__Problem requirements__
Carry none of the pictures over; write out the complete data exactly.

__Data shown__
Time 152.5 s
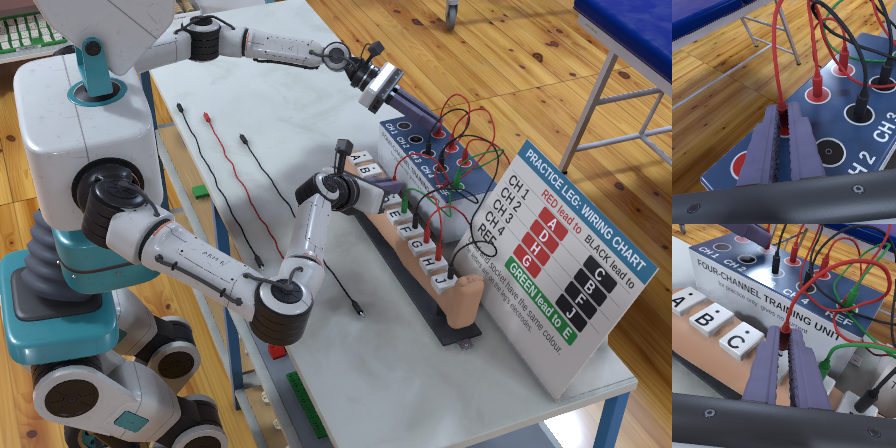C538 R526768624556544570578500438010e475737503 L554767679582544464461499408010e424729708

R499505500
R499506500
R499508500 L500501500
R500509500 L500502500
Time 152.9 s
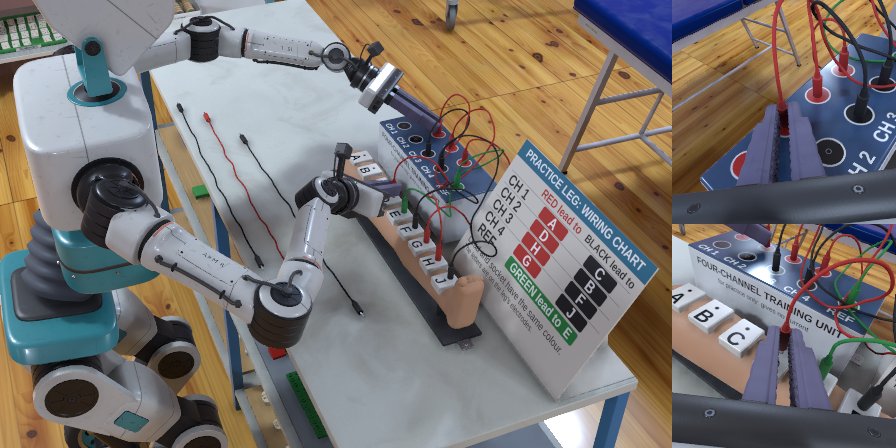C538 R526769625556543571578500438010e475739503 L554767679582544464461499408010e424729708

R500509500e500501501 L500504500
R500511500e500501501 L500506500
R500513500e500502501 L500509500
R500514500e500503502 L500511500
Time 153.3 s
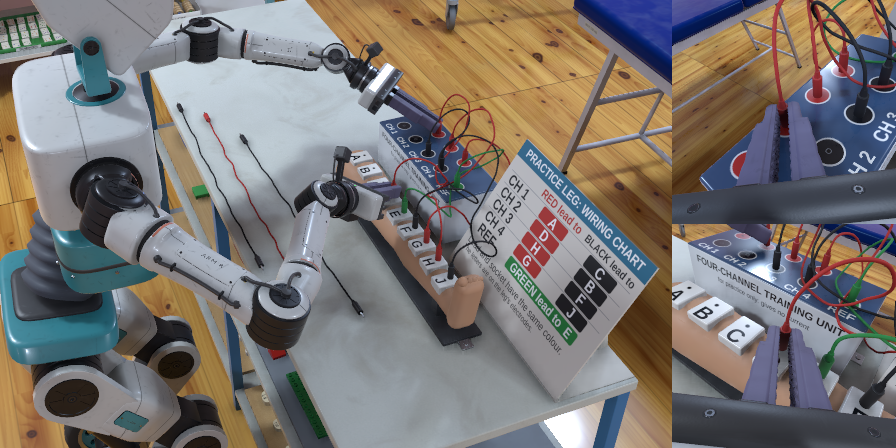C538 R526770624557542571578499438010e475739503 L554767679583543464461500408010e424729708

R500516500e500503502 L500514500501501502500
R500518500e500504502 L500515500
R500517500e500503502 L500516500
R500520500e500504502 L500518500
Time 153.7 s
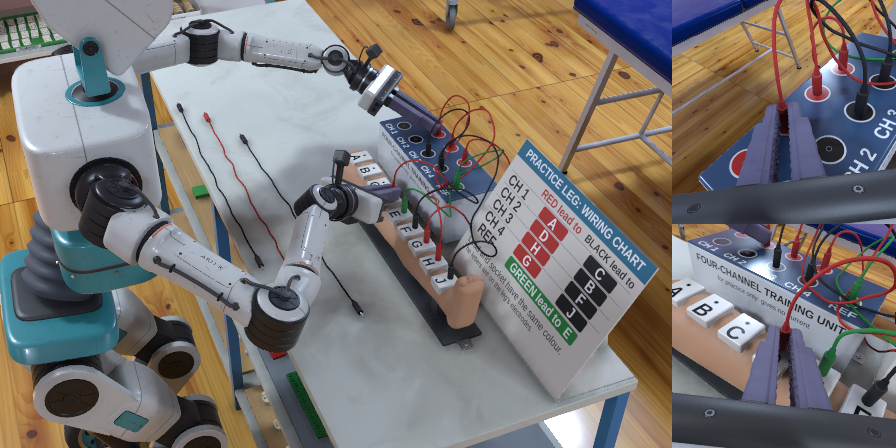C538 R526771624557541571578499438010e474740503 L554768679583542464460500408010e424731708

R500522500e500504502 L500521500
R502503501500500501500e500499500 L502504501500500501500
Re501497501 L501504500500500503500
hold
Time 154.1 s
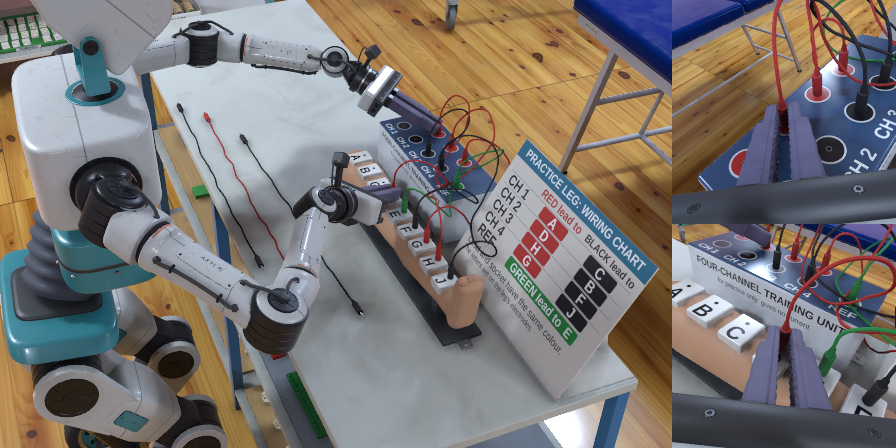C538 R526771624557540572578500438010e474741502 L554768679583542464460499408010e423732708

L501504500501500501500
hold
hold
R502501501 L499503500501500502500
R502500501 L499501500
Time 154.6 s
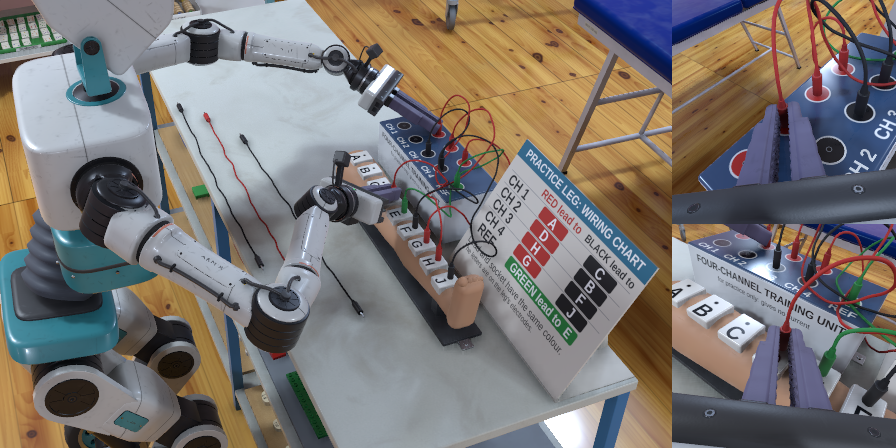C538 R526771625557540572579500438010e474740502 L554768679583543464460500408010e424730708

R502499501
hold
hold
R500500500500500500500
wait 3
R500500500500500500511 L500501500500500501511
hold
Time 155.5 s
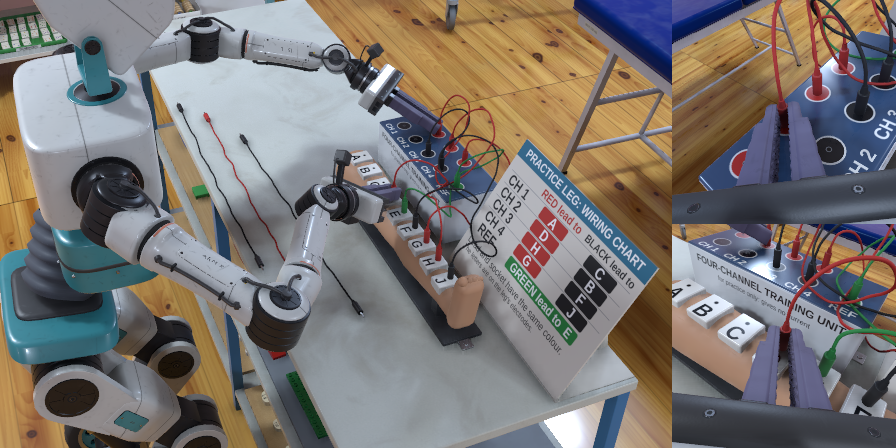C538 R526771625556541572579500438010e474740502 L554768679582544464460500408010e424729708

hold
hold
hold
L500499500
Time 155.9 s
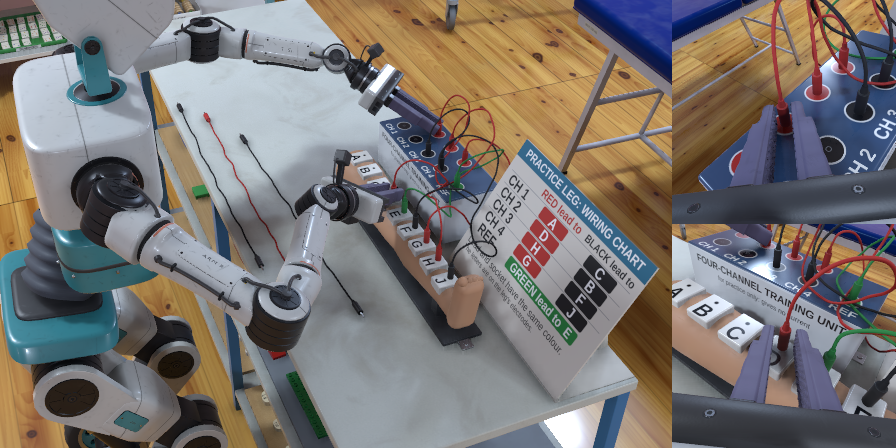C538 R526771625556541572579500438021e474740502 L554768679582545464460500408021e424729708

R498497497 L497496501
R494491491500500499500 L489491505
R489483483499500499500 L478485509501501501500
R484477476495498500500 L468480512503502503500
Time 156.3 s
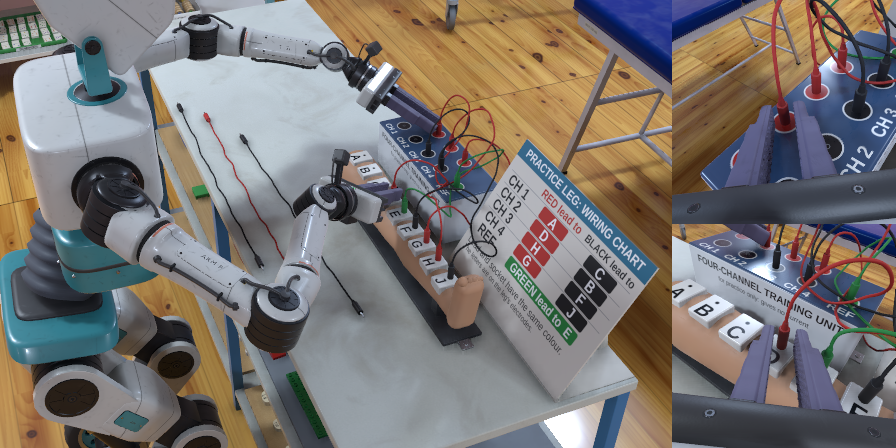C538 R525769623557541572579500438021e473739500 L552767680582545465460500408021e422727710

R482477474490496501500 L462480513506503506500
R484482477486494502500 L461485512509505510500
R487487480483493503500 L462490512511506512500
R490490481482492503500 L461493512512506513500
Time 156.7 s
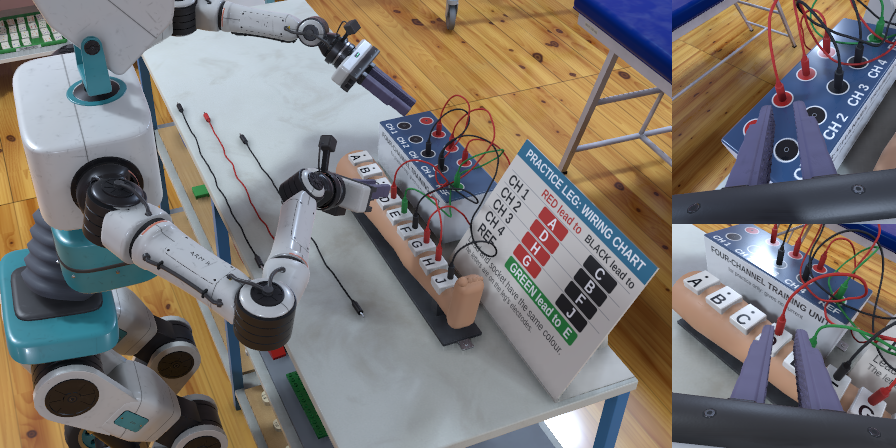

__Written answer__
Time 152.5 s
C538 R526768624556544570578500438010e475737503 L554767679582544464461499408010e424729708

R499505500
R499506500
R499508500 L500501500
R500509500 L500502500
Time 152.9 s
C538 R526769625556543571578500438010e475739503 L554767679582544464461499408010e424729708

R500509500e500501501 L500504500
R500511500e500501501 L500506500
R500513500e500502501 L500509500
R500514500e500503502 L500511500
Time 153.3 s
C538 R526770624557542571578499438010e475739503 L554767679583543464461500408010e424729708

R500516500e500503502 L500514500501501502500
R500518500e500504502 L500515500
R500517500e500503502 L500516500
R500520500e500504502 L500518500
Time 153.7 s
C538 R526771624557541571578499438010e474740503 L554768679583542464460500408010e424731708

R500522500e500504502 L500521500
R502503501500500501500e500499500 L502504501500500501500
Re501497501 L501504500500500503500
hold
Time 154.1 s
C538 R526771624557540572578500438010e474741502 L554768679583542464460499408010e423732708

L501504500501500501500
hold
hold
R502501501 L499503500501500502500
R502500501 L499501500
Time 154.6 s
C538 R526771625557540572579500438010e474740502 L554768679583543464460500408010e424730708

R502499501
hold
hold
R500500500500500500500
wait 3
R500500500500500500511 L500501500500500501511
hold
Time 155.5 s
C538 R526771625556541572579500438010e474740502 L554768679582544464460500408010e424729708

hold
hold
hold
L500499500
Time 155.9 s
C538 R526771625556541572579500438021e474740502 L554768679582545464460500408021e424729708

R498497497 L497496501
R494491491500500499500 L489491505
R489483483499500499500 L478485509501501501500
R484477476495498500500 L468480512503502503500
Time 156.3 s
C538 R525769623557541572579500438021e473739500 L552767680582545465460500408021e422727710

R482477474490496501500 L462480513506503506500
R484482477486494502500 L461485512509505510500
R487487480483493503500 L462490512511506512500
R490490481482492503500 L461493512512506513500
Time 156.7 s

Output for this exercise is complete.